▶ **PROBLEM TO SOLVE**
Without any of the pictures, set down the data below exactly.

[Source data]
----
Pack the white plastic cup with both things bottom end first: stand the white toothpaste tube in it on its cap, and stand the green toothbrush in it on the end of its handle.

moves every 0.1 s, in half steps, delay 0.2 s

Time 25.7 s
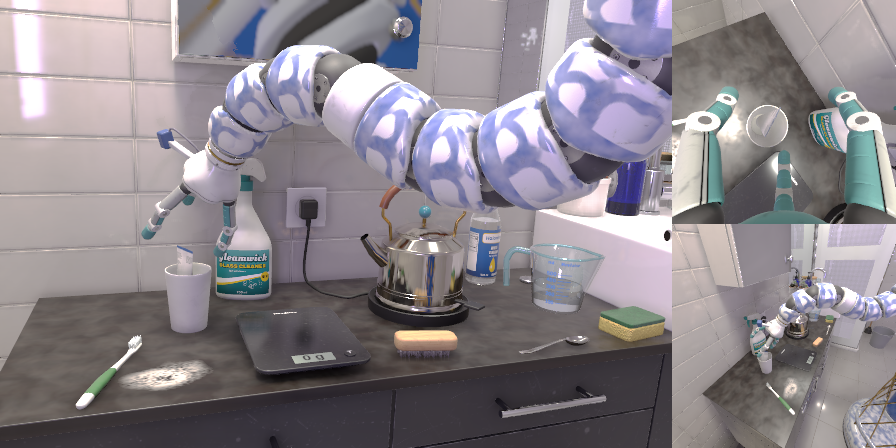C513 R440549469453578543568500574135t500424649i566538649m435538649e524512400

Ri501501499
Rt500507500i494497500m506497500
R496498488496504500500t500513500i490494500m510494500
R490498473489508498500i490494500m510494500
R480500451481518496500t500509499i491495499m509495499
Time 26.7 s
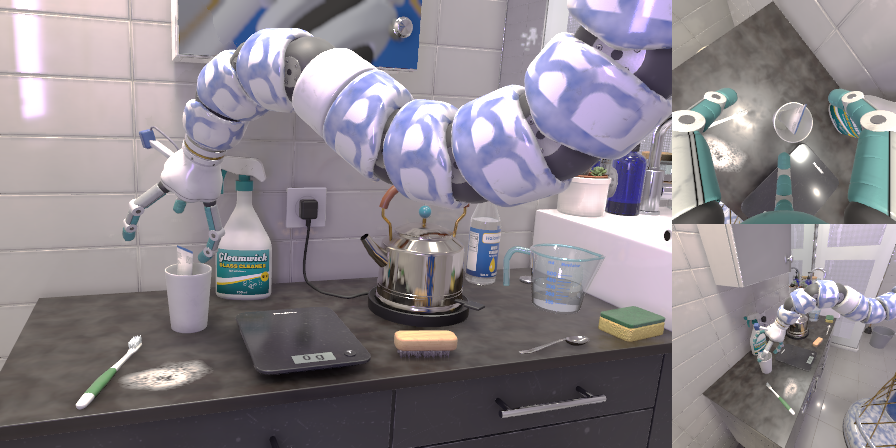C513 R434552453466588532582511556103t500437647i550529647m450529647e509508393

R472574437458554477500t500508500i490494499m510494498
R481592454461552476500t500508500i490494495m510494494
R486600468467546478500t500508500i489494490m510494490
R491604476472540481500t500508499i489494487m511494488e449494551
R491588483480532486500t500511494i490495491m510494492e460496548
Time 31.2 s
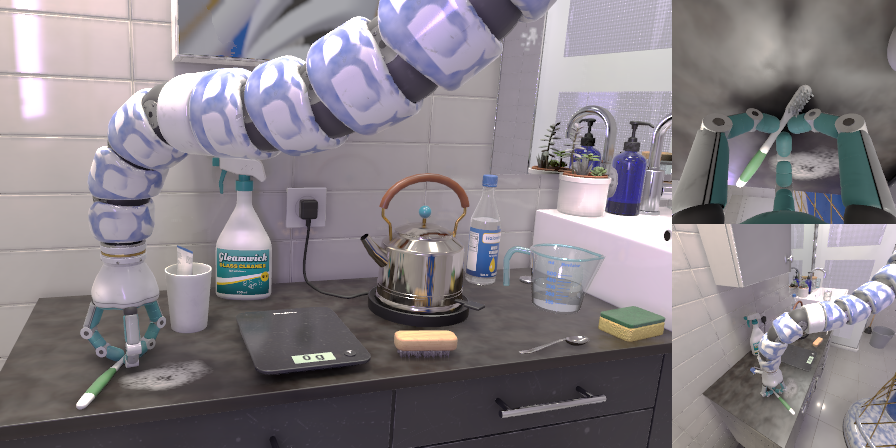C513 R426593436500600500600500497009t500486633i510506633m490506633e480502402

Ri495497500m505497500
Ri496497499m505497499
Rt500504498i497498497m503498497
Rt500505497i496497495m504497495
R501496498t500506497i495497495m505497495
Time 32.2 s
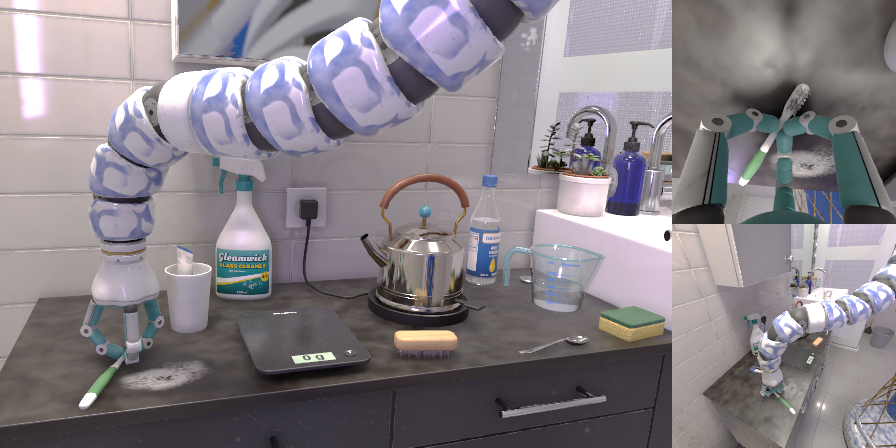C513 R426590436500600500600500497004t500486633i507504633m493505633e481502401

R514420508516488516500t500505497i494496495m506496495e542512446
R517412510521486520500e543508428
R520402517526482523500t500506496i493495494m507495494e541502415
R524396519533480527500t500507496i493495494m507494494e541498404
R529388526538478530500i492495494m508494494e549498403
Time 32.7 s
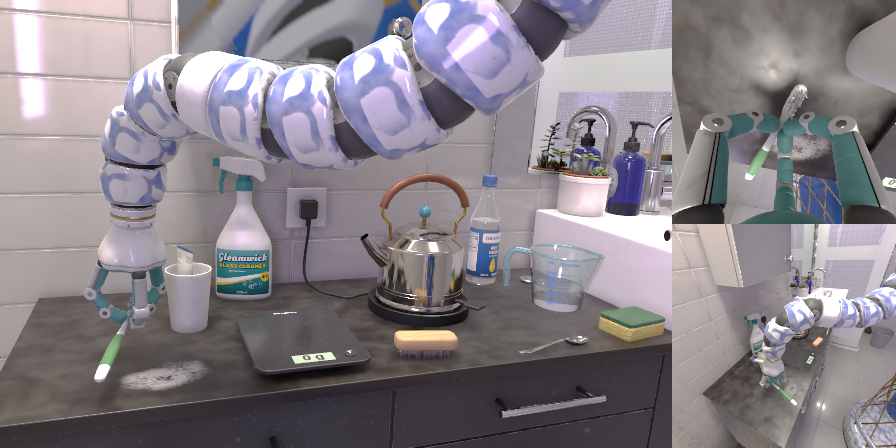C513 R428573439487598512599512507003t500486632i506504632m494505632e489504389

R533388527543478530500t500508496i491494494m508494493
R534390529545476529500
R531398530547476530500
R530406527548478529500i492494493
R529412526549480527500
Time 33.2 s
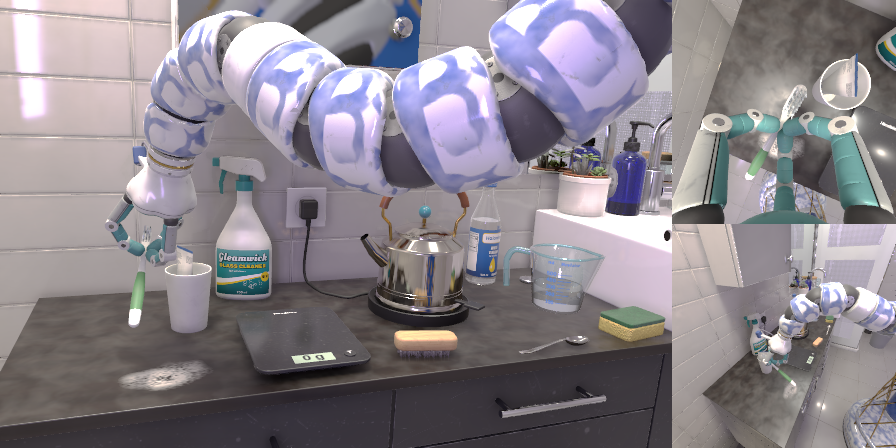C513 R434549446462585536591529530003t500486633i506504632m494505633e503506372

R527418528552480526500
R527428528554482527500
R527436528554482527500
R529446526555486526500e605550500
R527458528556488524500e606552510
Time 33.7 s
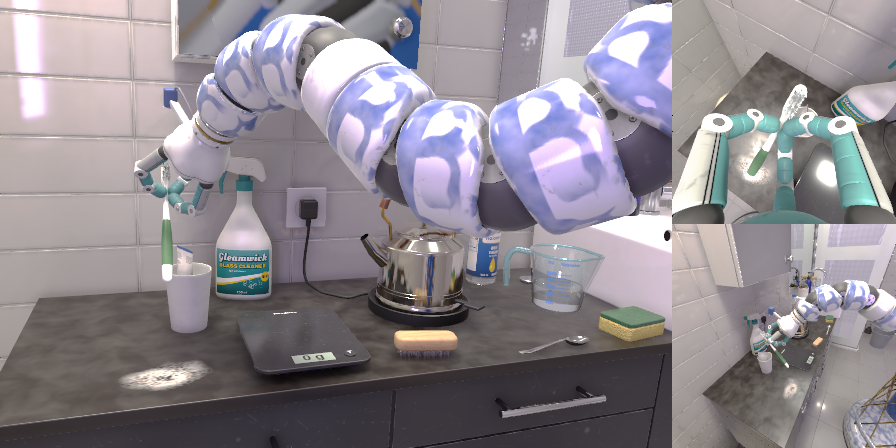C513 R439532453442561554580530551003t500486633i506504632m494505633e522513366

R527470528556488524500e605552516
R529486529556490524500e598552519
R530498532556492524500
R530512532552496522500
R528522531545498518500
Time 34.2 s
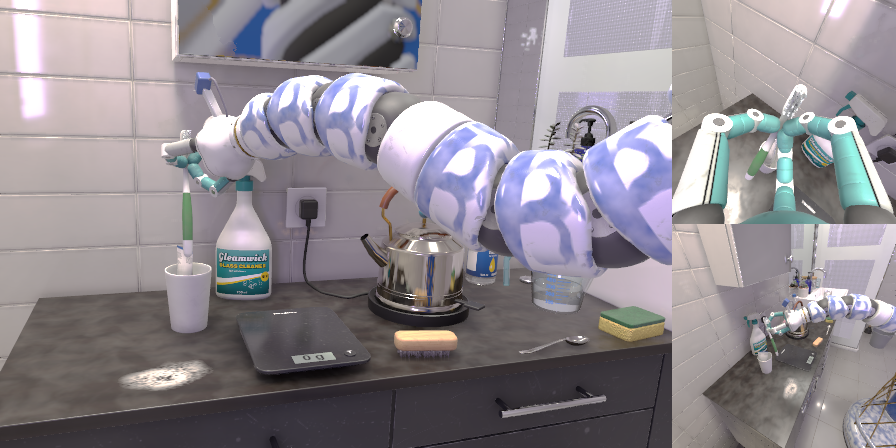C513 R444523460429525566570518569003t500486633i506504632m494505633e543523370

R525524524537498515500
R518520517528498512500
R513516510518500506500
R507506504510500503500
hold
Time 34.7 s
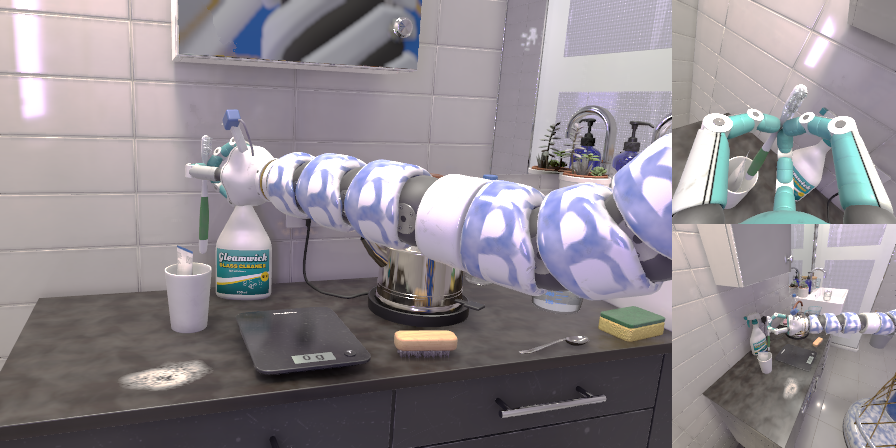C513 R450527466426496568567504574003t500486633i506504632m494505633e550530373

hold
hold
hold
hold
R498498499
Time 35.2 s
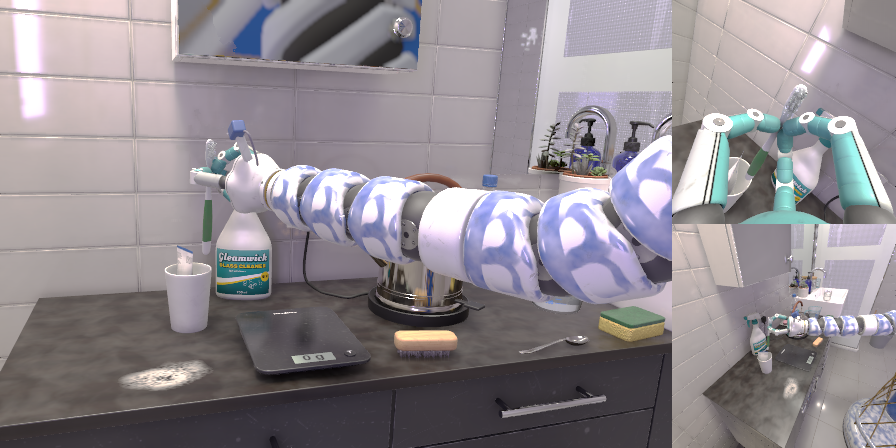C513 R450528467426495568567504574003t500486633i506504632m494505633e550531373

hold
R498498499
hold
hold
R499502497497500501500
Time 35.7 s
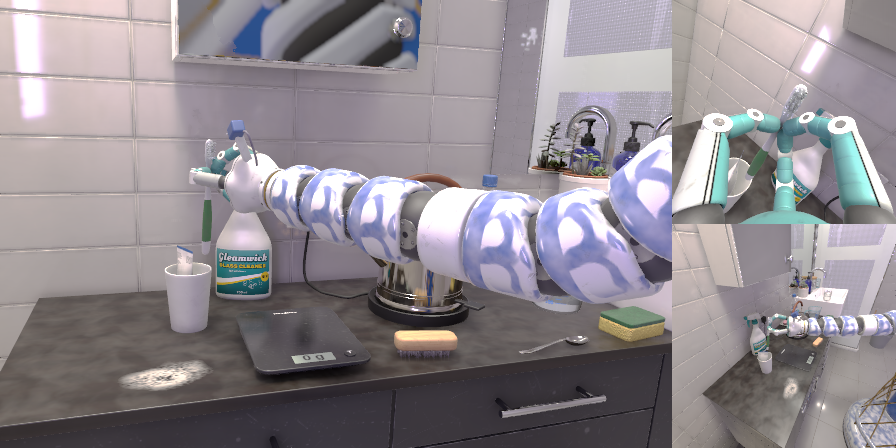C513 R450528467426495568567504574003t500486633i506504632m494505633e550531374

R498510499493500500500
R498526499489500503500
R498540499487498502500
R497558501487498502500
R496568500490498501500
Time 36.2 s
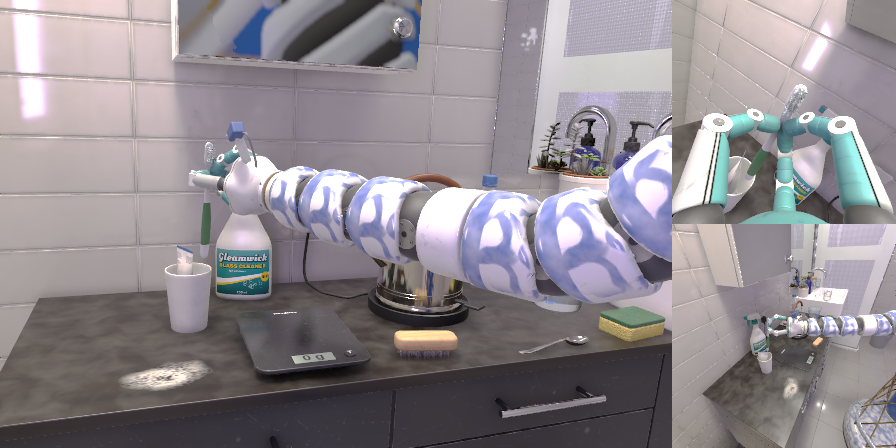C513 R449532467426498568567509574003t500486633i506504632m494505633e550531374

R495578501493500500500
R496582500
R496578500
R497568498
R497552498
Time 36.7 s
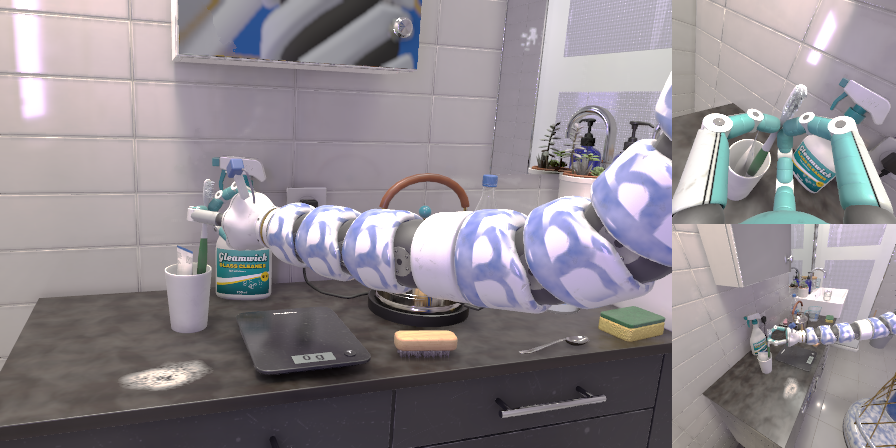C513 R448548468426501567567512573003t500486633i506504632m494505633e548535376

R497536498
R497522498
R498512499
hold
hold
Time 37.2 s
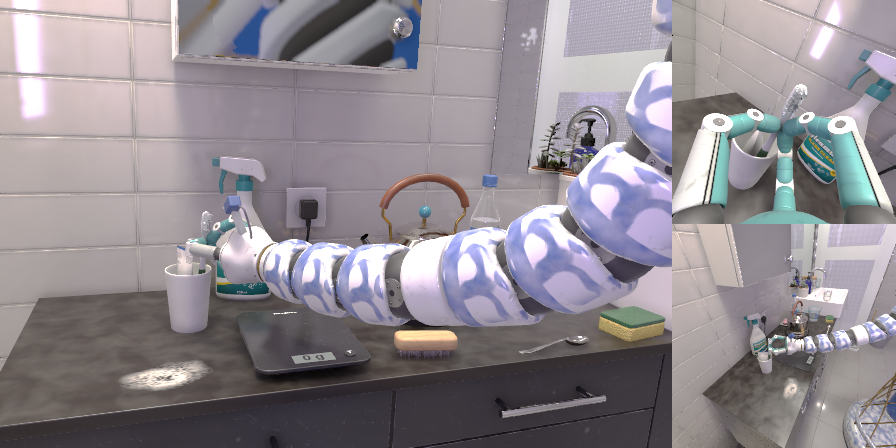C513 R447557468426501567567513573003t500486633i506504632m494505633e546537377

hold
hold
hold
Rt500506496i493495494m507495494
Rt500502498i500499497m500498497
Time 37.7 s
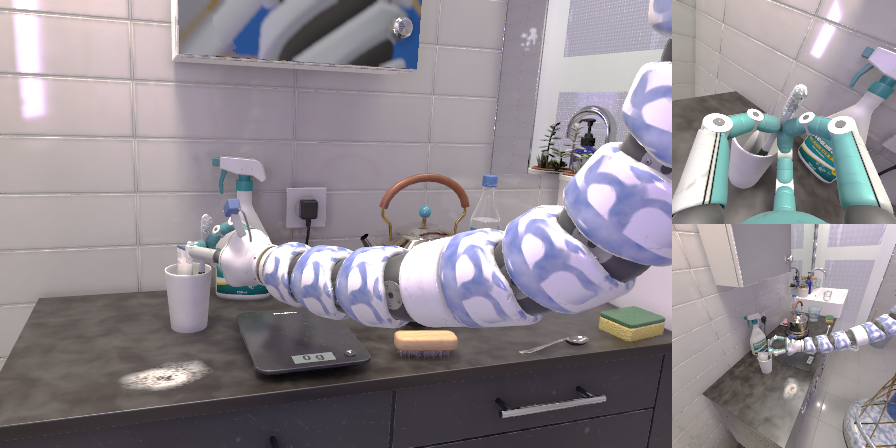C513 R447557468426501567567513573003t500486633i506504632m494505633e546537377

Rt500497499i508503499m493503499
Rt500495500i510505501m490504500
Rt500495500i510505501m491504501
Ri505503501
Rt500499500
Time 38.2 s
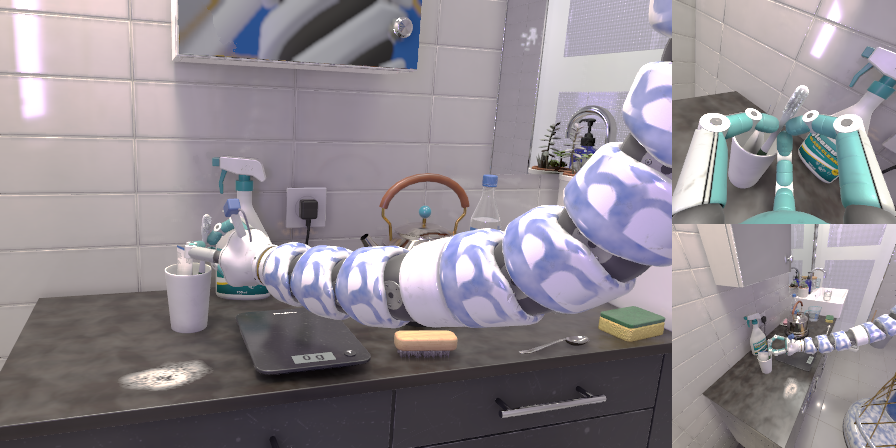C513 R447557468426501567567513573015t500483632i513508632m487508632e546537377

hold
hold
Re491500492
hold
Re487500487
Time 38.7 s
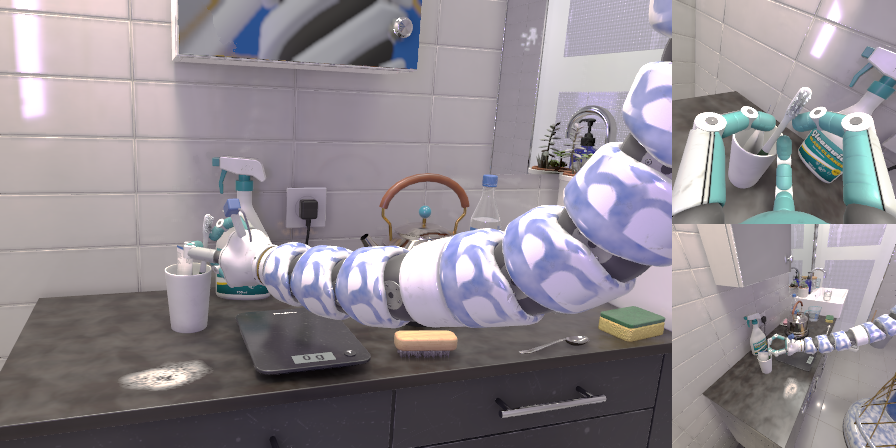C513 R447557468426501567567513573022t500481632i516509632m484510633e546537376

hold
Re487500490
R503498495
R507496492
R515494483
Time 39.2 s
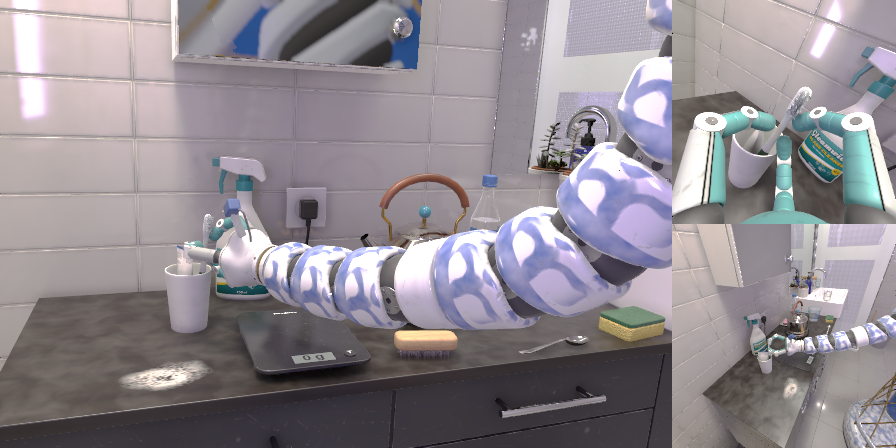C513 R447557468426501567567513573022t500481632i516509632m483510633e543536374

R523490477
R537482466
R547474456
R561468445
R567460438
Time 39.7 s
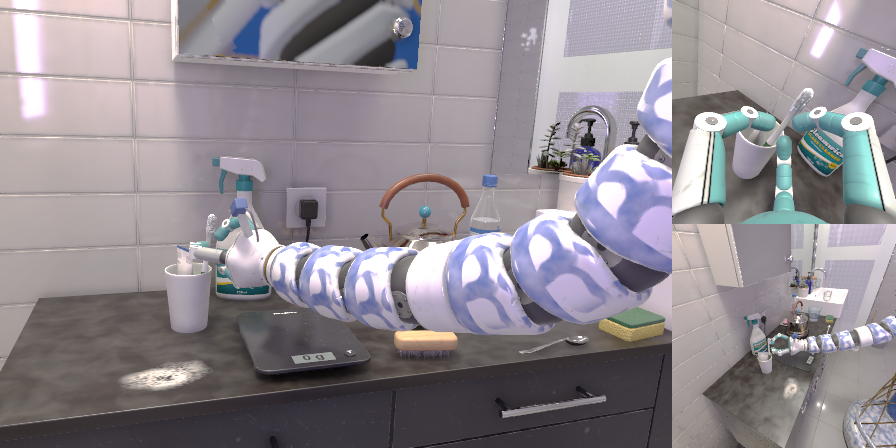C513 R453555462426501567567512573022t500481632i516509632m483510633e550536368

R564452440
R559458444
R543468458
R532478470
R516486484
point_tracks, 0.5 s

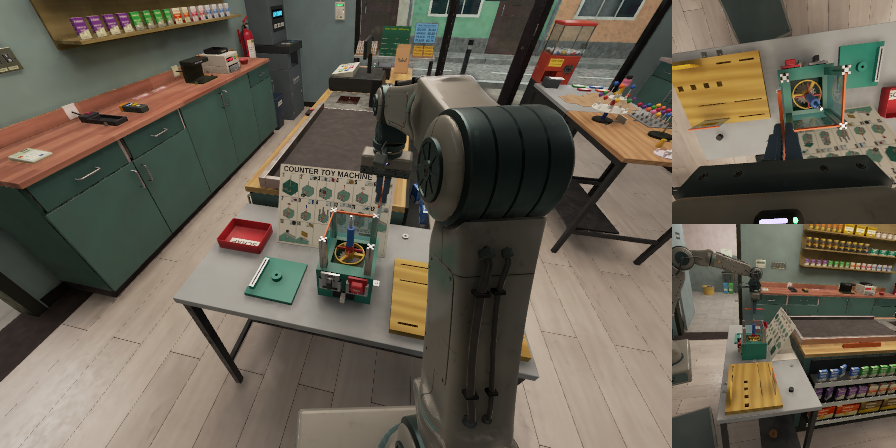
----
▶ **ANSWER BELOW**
Pack the white plastic cup with both things bottom end first: stand the white toothpaste tube in it on its cap, and stand the green toothbrush in it on the end of its handle.

moves every 0.1 s, in half steps, delay 0.2 s

Time 25.7 s
C513 R440549469453578543568500574135t500424649i566538649m435538649e524512400

Ri501501499
Rt500507500i494497500m506497500
R496498488496504500500t500513500i490494500m510494500
R490498473489508498500i490494500m510494500
R480500451481518496500t500509499i491495499m509495499
Time 26.7 s
C513 R434552453466588532582511556103t500437647i550529647m450529647e509508393

R472574437458554477500t500508500i490494499m510494498
R481592454461552476500t500508500i490494495m510494494
R486600468467546478500t500508500i489494490m510494490
R491604476472540481500t500508499i489494487m511494488e449494551
R491588483480532486500t500511494i490495491m510494492e460496548
Time 31.2 s
C513 R426593436500600500600500497009t500486633i510506633m490506633e480502402

Ri495497500m505497500
Ri496497499m505497499
Rt500504498i497498497m503498497
Rt500505497i496497495m504497495
R501496498t500506497i495497495m505497495
Time 32.2 s
C513 R426590436500600500600500497004t500486633i507504633m493505633e481502401

R514420508516488516500t500505497i494496495m506496495e542512446
R517412510521486520500e543508428
R520402517526482523500t500506496i493495494m507495494e541502415
R524396519533480527500t500507496i493495494m507494494e541498404
R529388526538478530500i492495494m508494494e549498403
Time 32.7 s
C513 R428573439487598512599512507003t500486632i506504632m494505632e489504389

R533388527543478530500t500508496i491494494m508494493
R534390529545476529500
R531398530547476530500
R530406527548478529500i492494493
R529412526549480527500
Time 33.2 s
C513 R434549446462585536591529530003t500486633i506504632m494505633e503506372

R527418528552480526500
R527428528554482527500
R527436528554482527500
R529446526555486526500e605550500
R527458528556488524500e606552510
Time 33.7 s
C513 R439532453442561554580530551003t500486633i506504632m494505633e522513366

R527470528556488524500e605552516
R529486529556490524500e598552519
R530498532556492524500
R530512532552496522500
R528522531545498518500
Time 34.2 s
C513 R444523460429525566570518569003t500486633i506504632m494505633e543523370

R525524524537498515500
R518520517528498512500
R513516510518500506500
R507506504510500503500
hold
Time 34.7 s
C513 R450527466426496568567504574003t500486633i506504632m494505633e550530373

hold
hold
hold
hold
R498498499
Time 35.2 s
C513 R450528467426495568567504574003t500486633i506504632m494505633e550531373

hold
R498498499
hold
hold
R499502497497500501500
Time 35.7 s
C513 R450528467426495568567504574003t500486633i506504632m494505633e550531374

R498510499493500500500
R498526499489500503500
R498540499487498502500
R497558501487498502500
R496568500490498501500
Time 36.2 s
C513 R449532467426498568567509574003t500486633i506504632m494505633e550531374

R495578501493500500500
R496582500
R496578500
R497568498
R497552498
Time 36.7 s
C513 R448548468426501567567512573003t500486633i506504632m494505633e548535376

R497536498
R497522498
R498512499
hold
hold
Time 37.2 s
C513 R447557468426501567567513573003t500486633i506504632m494505633e546537377

hold
hold
hold
Rt500506496i493495494m507495494
Rt500502498i500499497m500498497
Time 37.7 s
C513 R447557468426501567567513573003t500486633i506504632m494505633e546537377

Rt500497499i508503499m493503499
Rt500495500i510505501m490504500
Rt500495500i510505501m491504501
Ri505503501
Rt500499500
Time 38.2 s
C513 R447557468426501567567513573015t500483632i513508632m487508632e546537377

hold
hold
Re491500492
hold
Re487500487
Time 38.7 s
C513 R447557468426501567567513573022t500481632i516509632m484510633e546537376

hold
Re487500490
R503498495
R507496492
R515494483
Time 39.2 s
C513 R447557468426501567567513573022t500481632i516509632m483510633e543536374

R523490477
R537482466
R547474456
R561468445
R567460438
Time 39.7 s
C513 R453555462426501567567512573022t500481632i516509632m483510633e550536368

R564452440
R559458444
R543468458
R532478470
R516486484
point_tracks, 0.5 s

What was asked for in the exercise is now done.